First, you need to set up your HOST environment variable to the fully qualified domain name of your host and your USER environment variable to your user name. This is done in order to get values to put into the Test Version configuration files.
In the TESTSUPPORT directory, edit the Makefile, and specify the location of the Test Version spool queues. The default location is /tmp; since on most systems these files are deleted or are available to everybody, a more secure location should most likely be used. DO NOT USE THE RAW TESTFILE DIRECTORY. These files need to be copied and placed in another directory.
The LPD_CONF environment variable should be set to the location of the installed lpd.conf file.
In the TESTSUPPORT directory, run make. This will copy and install the necessary files.
Example:
CSH: setenv HOST {fully qualified domain name}; setenv USER `whoami` setenv LPD_CONF /tmp/LPD/lpd.conf set path=( /tmp/LPD $path ) unsetenv PRINTER Example: setenv HOST h4.private setenv USER papowell setenv LPD_CONF /tmp/LPD/lpd.conf set path=( /tmp/LPD $path ) unsetenv PRINTER Bourne Shell: HOST={fully qualified domain name}; export HOST; USER='whoami'; export USER LPD_CONF=/tmp/LPD/lpd.conf.$HOST; export LPD_CONF PATH=/tmp/LPD:$PATH; export PATH PRINTER=; export PRINTER Example: HOST=h4.private; export HOST USER=papowell; export USER LPD_CONF=/tmp/LPD/lpd.conf.$HOST; export LPD_CONF PATH=/tmp/LPD:$PATH; export PATH PRINTER=; export PRINTER cd TESTSUPPORT make
Set your current directory to the location of the compiled Test Version executables. Execute the various executables using ./cmd, or set . as the first entry in the PATH . If it is not the first entry, then the standard system executables will be used.

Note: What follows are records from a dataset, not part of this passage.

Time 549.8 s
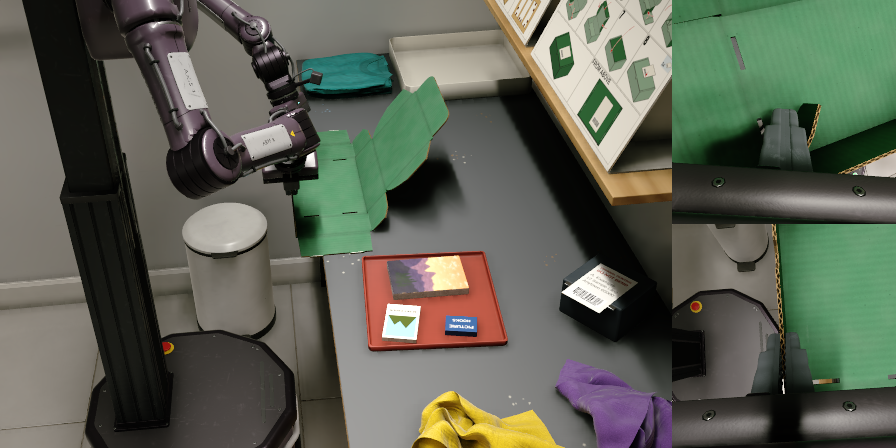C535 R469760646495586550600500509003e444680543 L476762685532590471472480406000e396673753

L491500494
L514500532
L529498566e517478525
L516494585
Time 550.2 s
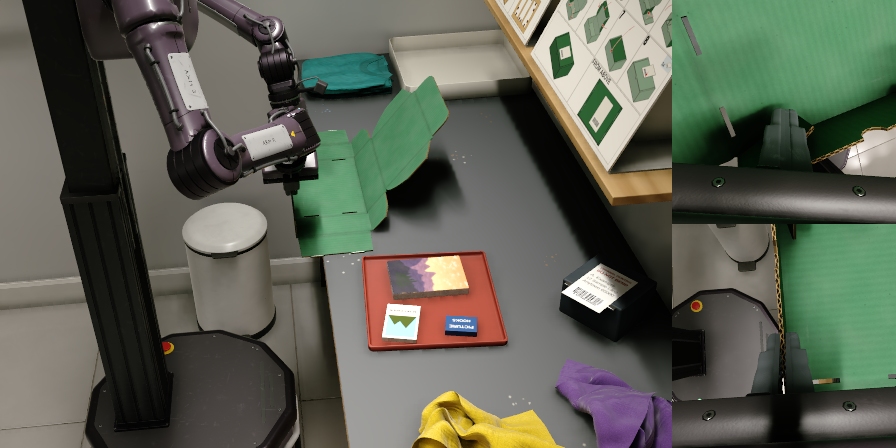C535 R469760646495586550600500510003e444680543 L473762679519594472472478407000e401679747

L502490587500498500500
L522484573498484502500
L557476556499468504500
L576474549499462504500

Run ./checkpc. this will print out the various values for the spool queues in the Test Version setup. If the t1, t2,... spool queues are not displayed, make sure that the LPD_CONF environment variable is set correctly and that you are using the Test Version executable.
Run ./checkpc -f. This will fix up the (deliberately introduced) problems in the spool queues.

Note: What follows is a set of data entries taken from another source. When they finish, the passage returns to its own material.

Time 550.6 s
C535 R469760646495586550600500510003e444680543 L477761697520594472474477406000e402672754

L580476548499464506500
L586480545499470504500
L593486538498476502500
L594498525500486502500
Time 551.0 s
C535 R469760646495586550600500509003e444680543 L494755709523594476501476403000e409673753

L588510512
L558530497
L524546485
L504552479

Next, run ./lpd -F in one window, and then run ./lpq -a in another window. This will check that the server is working.
You can now amuse yourself by sending jobs, setting up permissions checking, and other chores.
When everything appears to be working correctly, you can then remove the Test Version flag from the src/Makefile, recompile, and install the LPRng software.